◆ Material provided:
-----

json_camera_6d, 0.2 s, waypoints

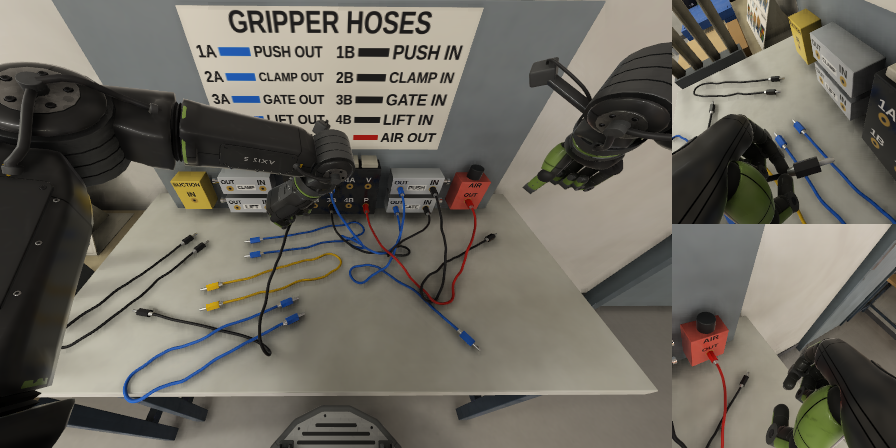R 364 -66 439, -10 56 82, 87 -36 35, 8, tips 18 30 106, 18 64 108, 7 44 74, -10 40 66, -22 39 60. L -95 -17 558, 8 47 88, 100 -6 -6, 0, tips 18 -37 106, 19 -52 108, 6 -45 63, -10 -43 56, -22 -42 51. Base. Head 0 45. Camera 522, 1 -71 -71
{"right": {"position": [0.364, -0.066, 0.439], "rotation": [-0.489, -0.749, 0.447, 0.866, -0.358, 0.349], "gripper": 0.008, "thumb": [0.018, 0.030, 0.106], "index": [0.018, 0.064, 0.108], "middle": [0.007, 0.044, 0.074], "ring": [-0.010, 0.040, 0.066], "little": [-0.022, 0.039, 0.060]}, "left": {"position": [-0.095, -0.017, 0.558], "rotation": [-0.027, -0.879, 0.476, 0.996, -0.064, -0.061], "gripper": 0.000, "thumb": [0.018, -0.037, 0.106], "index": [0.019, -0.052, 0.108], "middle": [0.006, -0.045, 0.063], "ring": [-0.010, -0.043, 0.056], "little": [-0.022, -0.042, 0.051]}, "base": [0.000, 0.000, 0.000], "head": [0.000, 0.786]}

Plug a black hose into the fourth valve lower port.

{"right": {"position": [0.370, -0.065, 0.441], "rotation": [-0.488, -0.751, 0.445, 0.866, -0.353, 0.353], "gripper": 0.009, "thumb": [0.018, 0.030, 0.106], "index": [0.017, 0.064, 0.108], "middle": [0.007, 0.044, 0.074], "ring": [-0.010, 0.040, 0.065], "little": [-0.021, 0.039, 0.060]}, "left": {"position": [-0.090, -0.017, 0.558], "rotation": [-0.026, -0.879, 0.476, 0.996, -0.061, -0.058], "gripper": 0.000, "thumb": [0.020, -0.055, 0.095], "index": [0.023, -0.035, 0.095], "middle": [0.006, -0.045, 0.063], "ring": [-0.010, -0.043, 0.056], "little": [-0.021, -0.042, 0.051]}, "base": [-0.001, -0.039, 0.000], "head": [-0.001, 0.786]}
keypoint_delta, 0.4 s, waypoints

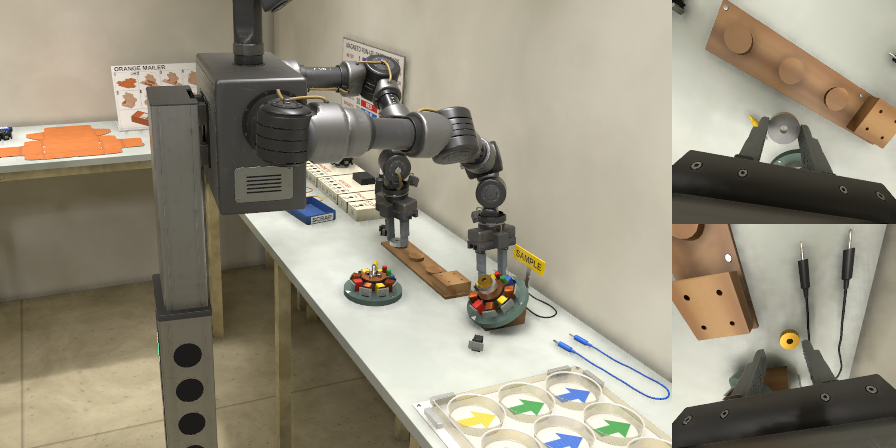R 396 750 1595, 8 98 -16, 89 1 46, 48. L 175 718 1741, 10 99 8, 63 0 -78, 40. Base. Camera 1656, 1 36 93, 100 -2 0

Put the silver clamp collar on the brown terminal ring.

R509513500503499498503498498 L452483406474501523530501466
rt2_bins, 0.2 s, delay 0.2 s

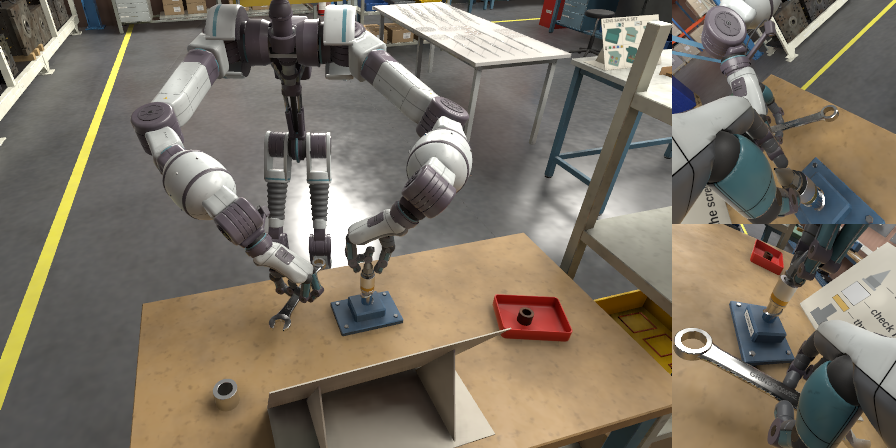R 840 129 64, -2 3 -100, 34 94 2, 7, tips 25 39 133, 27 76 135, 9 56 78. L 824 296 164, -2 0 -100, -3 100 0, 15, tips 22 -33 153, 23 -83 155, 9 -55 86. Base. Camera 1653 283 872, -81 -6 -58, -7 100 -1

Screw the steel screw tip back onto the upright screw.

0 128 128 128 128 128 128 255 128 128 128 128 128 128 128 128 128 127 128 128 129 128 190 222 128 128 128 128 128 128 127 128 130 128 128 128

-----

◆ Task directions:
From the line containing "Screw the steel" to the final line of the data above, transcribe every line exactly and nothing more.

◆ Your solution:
Screw the steel screw tip back onto the upright screw.

0 128 128 128 128 128 128 255 128 128 128 128 128 128 128 128 128 127 128 128 129 128 190 222 128 128 128 128 128 128 127 128 130 128 128 128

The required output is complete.